Given the government's support, it is tempting to think that women are pushing at an open door. It is not so. Most of the women who have succeeded have done so because they come from educated and relatively wealthy families who have backed them; they themselves have been well educated, often abroad, and as a result are more confident and more assertive. The fact is that there is still a mountain to climb. Despite the government support, there are many Saudi males, both in the public and private sectors, like the prominent businessmen interviewed some years ago, who deliberately ignore the role of women outside the home. Even government departments do so. One major complaint among businesswomen is that many officials ignore the 2004 change in the law on women entrepreneurs and continue to insist that even women-only businesses appoint a male manager.

Saudi business talks a lot about social empowerment and the importance of bringing women into the workplace and decision making. It is very much one of the subjects of the day at present. But it is a case of much talk and little action. Arab News is probably a leader when it comes to the men/women ratios: about 25 percent of staff are female. In the banking sector, on the other hand, although it is estimated that Saudi women own at least 40 percent of accounts, worth up to SR60 billion, that 20 percent of project finance in the Kingdom comes from women investors and that women account for up to 60 percent of new stock investors and 40 percent of new real-estate investors, the number of women working for banks is minimal. Back in 2004, it was estimated that just 6 percent of the 24,590 people employed were women; a mere 1,518 employees. Today that number has doubled, to around 3,000, but it is also reported that the total number of employees has more than doubled. It is put at 60,000, which means that the percentage of women employees at banks has actually fallen, to 5 percent.

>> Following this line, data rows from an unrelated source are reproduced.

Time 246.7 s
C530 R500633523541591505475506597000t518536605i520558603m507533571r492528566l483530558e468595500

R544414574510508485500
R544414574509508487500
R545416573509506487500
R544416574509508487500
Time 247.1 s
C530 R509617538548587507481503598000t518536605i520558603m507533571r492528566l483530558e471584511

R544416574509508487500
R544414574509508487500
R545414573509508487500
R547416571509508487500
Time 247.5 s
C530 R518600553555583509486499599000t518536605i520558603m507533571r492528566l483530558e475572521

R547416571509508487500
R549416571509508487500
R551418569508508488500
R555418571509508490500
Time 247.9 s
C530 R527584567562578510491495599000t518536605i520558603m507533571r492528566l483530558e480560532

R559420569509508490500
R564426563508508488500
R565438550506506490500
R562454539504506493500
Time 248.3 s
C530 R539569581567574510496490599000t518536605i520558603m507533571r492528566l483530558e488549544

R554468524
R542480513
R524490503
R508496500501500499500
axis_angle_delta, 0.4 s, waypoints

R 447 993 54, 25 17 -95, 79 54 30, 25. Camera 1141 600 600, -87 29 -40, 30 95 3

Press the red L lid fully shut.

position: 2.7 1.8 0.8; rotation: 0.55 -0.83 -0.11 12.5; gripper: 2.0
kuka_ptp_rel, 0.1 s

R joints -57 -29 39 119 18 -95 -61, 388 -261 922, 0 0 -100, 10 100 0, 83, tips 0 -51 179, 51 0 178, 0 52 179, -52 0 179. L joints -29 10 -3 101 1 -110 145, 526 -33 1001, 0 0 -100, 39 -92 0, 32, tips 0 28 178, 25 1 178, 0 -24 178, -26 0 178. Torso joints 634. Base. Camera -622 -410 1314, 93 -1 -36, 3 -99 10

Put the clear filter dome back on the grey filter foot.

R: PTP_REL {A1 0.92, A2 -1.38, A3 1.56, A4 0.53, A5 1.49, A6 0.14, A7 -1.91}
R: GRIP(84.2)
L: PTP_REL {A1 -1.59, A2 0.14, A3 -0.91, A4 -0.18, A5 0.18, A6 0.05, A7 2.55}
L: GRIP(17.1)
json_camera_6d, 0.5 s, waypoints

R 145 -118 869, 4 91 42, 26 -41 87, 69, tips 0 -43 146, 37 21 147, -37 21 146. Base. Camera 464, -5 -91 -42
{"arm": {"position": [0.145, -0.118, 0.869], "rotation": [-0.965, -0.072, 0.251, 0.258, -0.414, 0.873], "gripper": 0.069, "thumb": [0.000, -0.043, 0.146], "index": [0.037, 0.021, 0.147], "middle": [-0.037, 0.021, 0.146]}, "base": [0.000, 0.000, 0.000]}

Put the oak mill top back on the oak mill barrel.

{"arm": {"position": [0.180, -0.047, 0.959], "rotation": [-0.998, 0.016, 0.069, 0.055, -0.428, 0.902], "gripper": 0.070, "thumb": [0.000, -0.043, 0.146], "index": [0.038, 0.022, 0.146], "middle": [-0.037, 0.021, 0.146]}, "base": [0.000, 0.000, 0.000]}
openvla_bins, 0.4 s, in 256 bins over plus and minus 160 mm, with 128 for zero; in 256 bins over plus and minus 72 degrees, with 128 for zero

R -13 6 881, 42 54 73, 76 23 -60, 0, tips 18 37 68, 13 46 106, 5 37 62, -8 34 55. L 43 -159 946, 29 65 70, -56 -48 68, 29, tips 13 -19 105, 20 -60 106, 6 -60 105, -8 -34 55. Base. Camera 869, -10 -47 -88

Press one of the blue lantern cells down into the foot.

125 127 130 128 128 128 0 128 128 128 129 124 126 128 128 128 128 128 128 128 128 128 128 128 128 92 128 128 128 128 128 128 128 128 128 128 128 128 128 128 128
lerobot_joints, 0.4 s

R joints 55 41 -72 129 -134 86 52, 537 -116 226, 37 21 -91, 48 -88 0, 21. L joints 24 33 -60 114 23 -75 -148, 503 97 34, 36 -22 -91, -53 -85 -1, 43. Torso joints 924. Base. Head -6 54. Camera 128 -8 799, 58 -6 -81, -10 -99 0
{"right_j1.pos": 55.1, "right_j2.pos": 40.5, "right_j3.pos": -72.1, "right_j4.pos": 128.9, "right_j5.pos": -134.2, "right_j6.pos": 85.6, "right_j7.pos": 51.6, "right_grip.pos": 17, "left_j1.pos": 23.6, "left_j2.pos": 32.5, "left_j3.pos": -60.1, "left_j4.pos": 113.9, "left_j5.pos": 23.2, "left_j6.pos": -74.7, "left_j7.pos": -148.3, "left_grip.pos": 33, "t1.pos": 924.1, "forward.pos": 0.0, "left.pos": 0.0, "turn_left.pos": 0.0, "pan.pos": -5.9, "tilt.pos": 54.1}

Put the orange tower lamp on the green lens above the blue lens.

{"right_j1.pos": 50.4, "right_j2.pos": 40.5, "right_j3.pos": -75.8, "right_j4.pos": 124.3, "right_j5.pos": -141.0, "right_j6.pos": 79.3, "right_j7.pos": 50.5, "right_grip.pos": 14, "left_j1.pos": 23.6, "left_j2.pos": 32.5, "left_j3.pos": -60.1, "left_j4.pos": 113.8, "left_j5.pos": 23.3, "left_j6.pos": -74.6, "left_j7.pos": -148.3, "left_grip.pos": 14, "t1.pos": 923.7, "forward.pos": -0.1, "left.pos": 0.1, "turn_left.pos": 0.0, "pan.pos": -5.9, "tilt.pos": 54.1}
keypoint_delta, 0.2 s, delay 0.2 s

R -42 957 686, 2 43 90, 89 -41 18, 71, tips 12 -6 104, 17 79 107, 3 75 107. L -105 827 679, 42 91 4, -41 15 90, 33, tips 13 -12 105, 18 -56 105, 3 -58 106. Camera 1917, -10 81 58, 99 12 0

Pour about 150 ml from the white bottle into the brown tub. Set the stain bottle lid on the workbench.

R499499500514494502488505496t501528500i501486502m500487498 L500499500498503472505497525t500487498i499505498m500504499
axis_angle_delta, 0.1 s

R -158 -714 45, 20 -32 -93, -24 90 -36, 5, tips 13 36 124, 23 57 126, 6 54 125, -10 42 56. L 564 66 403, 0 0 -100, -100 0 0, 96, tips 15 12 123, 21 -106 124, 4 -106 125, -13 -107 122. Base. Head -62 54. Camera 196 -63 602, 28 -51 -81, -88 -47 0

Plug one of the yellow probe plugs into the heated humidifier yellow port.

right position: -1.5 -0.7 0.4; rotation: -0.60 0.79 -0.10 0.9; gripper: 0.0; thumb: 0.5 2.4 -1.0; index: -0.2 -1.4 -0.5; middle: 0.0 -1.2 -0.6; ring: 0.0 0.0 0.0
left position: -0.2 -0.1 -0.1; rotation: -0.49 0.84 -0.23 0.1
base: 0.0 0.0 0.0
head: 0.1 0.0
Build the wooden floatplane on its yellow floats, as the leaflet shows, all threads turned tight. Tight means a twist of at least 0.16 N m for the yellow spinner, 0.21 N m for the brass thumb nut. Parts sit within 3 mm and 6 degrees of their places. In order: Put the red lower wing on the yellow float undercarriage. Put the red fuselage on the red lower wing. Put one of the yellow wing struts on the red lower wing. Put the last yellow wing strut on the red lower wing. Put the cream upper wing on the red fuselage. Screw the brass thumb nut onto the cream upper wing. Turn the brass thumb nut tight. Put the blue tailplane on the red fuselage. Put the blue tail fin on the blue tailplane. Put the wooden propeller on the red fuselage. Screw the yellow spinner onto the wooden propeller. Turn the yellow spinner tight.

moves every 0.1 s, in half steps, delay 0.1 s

Nonetheless, the trend for change will continue. Empowerment of women is being implemented, and where the government leads, business will follow. Women can and do, for example, fly planes (which says a great deal about the question of driving). But to put the whole issue in perspective, the reality remains that the overwhelming majority of working women in the country are foreigners. There are, for example, some Saudi businessmen who have women assistants, but not many. There are some Saudi women lawyers, again not many.

The only way the pace it is really going to speed up is if women come forward themselves and take on the responsibilities that are to be had.

In the process, what they must do is ensure that they are not used as cheap alternatives to men. But that is another battle that has to be fought. - Arab News.